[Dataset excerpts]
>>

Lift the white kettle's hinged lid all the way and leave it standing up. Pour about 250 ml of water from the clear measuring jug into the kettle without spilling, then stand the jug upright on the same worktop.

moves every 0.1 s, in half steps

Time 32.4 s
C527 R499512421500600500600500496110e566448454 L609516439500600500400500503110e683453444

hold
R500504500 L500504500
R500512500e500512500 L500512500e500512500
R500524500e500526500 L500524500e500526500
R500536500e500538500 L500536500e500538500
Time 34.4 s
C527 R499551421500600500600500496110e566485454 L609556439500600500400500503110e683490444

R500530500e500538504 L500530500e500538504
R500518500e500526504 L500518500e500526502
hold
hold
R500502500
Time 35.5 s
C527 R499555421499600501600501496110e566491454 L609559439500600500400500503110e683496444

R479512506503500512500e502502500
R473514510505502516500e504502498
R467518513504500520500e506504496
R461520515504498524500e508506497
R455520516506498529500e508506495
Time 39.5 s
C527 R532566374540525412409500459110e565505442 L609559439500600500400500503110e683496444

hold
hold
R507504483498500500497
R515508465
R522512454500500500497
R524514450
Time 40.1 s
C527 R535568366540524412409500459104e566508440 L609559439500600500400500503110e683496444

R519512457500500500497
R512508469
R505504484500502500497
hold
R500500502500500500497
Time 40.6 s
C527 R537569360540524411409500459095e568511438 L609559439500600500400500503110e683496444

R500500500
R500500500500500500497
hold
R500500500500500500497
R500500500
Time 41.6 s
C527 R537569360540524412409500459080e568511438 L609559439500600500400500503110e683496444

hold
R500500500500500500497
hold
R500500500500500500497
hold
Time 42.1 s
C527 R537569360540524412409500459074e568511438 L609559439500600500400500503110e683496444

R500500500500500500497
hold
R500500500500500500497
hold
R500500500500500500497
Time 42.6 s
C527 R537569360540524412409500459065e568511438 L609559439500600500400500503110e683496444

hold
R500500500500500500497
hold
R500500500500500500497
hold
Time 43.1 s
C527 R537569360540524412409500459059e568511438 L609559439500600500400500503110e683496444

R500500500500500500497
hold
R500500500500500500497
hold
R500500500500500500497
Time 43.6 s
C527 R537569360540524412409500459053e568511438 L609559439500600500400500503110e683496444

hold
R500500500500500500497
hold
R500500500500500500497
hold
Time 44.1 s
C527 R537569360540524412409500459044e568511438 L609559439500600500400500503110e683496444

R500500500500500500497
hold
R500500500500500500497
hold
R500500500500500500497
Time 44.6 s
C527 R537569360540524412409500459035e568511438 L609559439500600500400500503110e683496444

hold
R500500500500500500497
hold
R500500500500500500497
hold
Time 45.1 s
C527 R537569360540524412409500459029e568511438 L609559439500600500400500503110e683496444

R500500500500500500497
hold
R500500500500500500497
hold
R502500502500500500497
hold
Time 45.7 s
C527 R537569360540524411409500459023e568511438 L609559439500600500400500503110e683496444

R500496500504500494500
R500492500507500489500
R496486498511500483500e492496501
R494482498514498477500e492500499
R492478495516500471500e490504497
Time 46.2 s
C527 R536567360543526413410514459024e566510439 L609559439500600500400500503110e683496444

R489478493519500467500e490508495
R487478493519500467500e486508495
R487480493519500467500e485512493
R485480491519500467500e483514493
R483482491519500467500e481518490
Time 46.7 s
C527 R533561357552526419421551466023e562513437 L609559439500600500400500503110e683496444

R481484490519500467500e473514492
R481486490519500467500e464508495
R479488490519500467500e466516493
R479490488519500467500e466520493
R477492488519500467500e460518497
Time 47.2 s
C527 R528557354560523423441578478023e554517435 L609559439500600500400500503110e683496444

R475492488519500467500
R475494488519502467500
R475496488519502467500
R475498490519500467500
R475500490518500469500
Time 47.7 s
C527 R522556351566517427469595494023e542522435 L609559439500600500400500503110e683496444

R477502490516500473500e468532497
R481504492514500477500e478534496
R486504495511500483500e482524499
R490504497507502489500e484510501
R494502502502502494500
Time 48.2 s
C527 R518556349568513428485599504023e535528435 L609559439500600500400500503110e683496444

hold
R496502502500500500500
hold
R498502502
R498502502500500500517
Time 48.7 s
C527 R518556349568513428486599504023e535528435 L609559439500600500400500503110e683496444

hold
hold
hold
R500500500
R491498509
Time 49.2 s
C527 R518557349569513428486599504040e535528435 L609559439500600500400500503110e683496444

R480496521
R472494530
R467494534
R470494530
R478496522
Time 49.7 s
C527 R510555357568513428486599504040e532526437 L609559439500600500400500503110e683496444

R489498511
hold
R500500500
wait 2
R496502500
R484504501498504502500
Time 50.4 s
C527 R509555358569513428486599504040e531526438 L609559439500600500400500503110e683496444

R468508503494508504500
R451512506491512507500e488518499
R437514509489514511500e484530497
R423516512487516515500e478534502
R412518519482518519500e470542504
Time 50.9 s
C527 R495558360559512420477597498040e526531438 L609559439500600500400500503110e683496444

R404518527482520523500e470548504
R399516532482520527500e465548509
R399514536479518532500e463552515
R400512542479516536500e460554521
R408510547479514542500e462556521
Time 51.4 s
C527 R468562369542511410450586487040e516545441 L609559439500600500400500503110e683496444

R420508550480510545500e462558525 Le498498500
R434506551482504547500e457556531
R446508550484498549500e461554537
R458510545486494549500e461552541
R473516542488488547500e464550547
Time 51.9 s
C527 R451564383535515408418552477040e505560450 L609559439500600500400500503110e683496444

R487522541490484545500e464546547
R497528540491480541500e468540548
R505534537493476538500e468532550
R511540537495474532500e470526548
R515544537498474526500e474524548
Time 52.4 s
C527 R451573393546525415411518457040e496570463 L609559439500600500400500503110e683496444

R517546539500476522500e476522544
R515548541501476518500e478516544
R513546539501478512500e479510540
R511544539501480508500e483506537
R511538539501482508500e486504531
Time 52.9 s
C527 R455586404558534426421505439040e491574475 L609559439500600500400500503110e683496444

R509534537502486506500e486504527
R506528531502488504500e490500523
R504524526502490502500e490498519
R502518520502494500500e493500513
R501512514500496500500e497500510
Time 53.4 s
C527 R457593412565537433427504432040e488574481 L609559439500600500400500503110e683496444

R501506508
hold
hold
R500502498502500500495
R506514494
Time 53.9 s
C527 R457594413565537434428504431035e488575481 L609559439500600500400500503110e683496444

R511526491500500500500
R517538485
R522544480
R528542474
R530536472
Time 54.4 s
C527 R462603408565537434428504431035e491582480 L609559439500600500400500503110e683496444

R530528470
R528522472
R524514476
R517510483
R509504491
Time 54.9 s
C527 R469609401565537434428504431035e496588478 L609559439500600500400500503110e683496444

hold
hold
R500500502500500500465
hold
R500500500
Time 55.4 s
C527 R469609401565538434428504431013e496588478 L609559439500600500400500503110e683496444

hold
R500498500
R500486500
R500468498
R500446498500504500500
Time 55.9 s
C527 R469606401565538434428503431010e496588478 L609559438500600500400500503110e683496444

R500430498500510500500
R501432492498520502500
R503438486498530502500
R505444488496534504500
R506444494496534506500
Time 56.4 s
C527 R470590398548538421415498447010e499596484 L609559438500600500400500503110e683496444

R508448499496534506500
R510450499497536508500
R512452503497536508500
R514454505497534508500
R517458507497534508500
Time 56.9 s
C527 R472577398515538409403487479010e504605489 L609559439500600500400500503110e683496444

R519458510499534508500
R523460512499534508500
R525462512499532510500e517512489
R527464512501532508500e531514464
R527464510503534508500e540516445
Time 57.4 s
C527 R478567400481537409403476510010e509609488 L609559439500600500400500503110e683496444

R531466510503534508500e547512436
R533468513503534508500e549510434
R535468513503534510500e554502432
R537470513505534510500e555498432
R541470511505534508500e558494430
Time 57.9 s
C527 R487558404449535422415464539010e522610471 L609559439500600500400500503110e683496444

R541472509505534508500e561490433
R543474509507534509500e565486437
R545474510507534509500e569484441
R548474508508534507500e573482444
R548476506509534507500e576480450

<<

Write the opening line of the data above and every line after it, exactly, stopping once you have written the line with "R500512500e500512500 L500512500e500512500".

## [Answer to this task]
Lift the white kettle's hinged lid all the way and leave it standing up. Pour about 250 ml of water from the clear measuring jug into the kettle without spilling, then stand the jug upright on the same worktop.

moves every 0.1 s, in half steps

Time 32.4 s
C527 R499512421500600500600500496110e566448454 L609516439500600500400500503110e683453444

hold
R500504500 L500504500
R500512500e500512500 L500512500e500512500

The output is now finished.